“Discography”: no-strings-attached noise grind and power violence

World, “Discography”, Ormolycka, cassette 0055 (2014)

For obvious reasons, trying to find information on Google about World is rather difficult so I have had to rely on the Aquarius Records website and my own impressions of the music to come up with something interesting about this Japanese band. These guys rely almost completely on a twin-drumming and vocal attack, and not much else besides. The music is distorted throughout the recording and some inventive and intriguing sounds come out of the distortion. On this unusual basis the guys create brutal noise / grind sonic terror of which the outstanding feature is the gibbering and growling singing which for the most part sounds like a pack of demon dogs fighting over human skeletons tossed down to them from above ground. You wonder how happy or upset these hell hounds are during periods when humankind is on its best behaviour, peace and stability reign throughout the world, and very few pickings fall to the nether worlds.

For all the slavering and frenzied scrabbling of the demented beast-like raging, the drumming is actually very good – it’s solid and super-intense as though the drummers were permanently hooked up to bags of perpetually glowing yellow energy juice (the stuff that sends the Geiger counters berserk) to fuel their thunderous pummelling efforts. The drumming can be so fast and distorted that the continuous thud and judder becomes a solid slab of thick mesmerising trance thunder that opens up the mind and instils an unnatural calm, like the calm experienced by victims of bear attacks when they’re being crushed or their heads are between the bear’s jaws. These guys must need new kits after every song they do; at least they’re keeping some workers employed and happy. After hearing this, I’m not sure I could ever go back to hearing death metal / grindcore blast-beat bashoramas.

The entire cassette is an almighty monster of grinding noise and sheer power brutality. On Side A, the best music comes with the last track there: an all-out attack on the senses and the mind courtesy of highly distorted juggernaut monster sumo-drumming, thick and harsh and jack-hammer penetrating, with the vocals as horrific and gargly as the drumming is dense.
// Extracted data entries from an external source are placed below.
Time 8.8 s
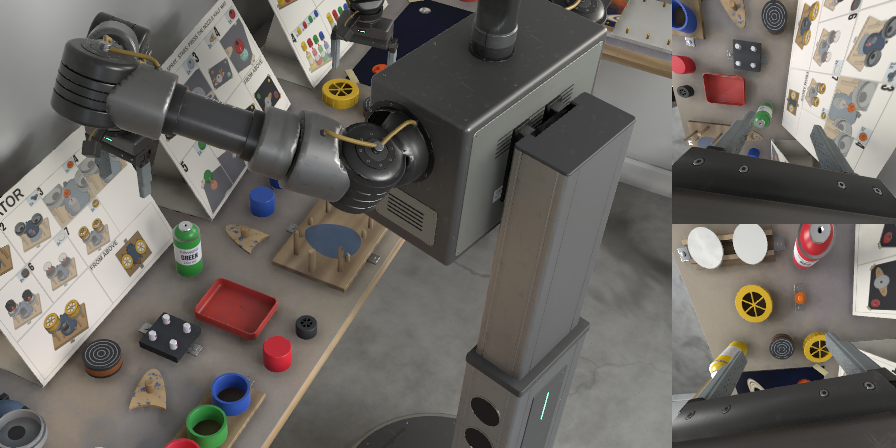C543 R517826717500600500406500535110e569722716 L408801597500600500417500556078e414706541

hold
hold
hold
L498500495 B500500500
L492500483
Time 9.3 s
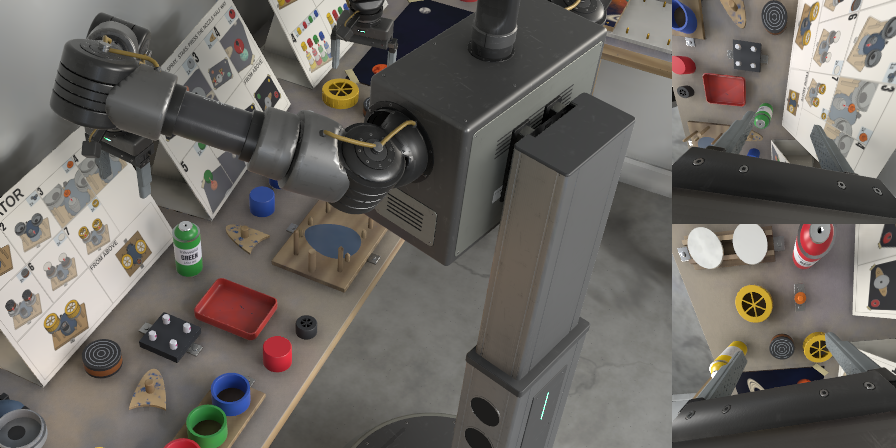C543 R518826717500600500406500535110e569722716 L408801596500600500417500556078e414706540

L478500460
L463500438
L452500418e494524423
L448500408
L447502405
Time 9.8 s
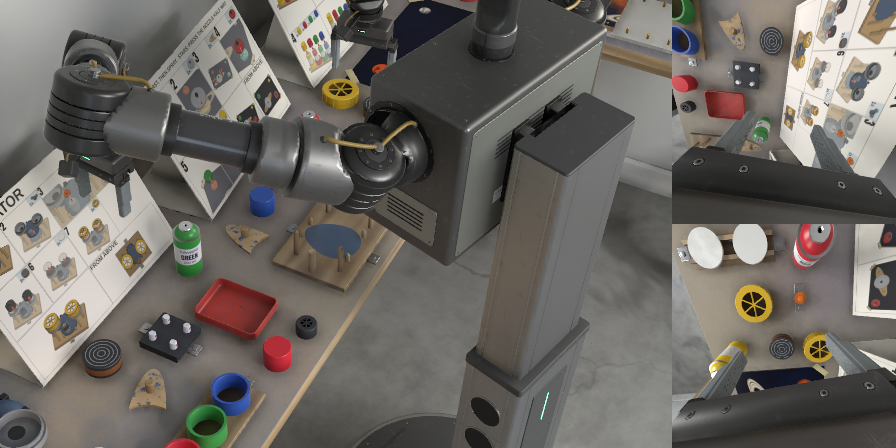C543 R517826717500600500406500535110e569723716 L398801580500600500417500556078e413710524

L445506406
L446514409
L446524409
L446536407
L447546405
The music varies from intense, almost machine-like, to caveman and clownish. On Side B, I swear that parts of the recording must be using distorted drone guitar samples. Drumming is clear and sharp in spite of the scuzzy acid production. The dual (and duelling) vocals can be Warner-Bros-Tasmanian-Devil cartoony but against a background of violent noise and distortion, few other vocalisation styles can hold their own. As Side B progresses, everything becomes ever more deranged and chaotic, and the voices go from Boredoms-type screaming to death metal grunts, pigsty snorting, shouts and everything in amongst those extremes.

The recording has a very neo-primitive air and tracks are not named on the cassette or the cassette sleeve. The songs don’t fade in and out well and some seem deliberately cut off in keeping with the lo-fi spirit of the music.

Perhaps fortunately the album ends sooner – it’s not very long – rather than later. The full-on brutality can be a hard slog to endure and I wonder if there is only so much that can be done with just a drums-n-vocals set-up in the world of brutal noise industrial grind. If you marvel that such music can exist – indeed, if you even doubt that it exists and you suspect I am making this all up for my own sadistic pleasure (because copies of the tape are very limited) – someone has actually uploaded the entire recording to Youtube. As one commenter there says, you know the whole album is good just from seeing the cover.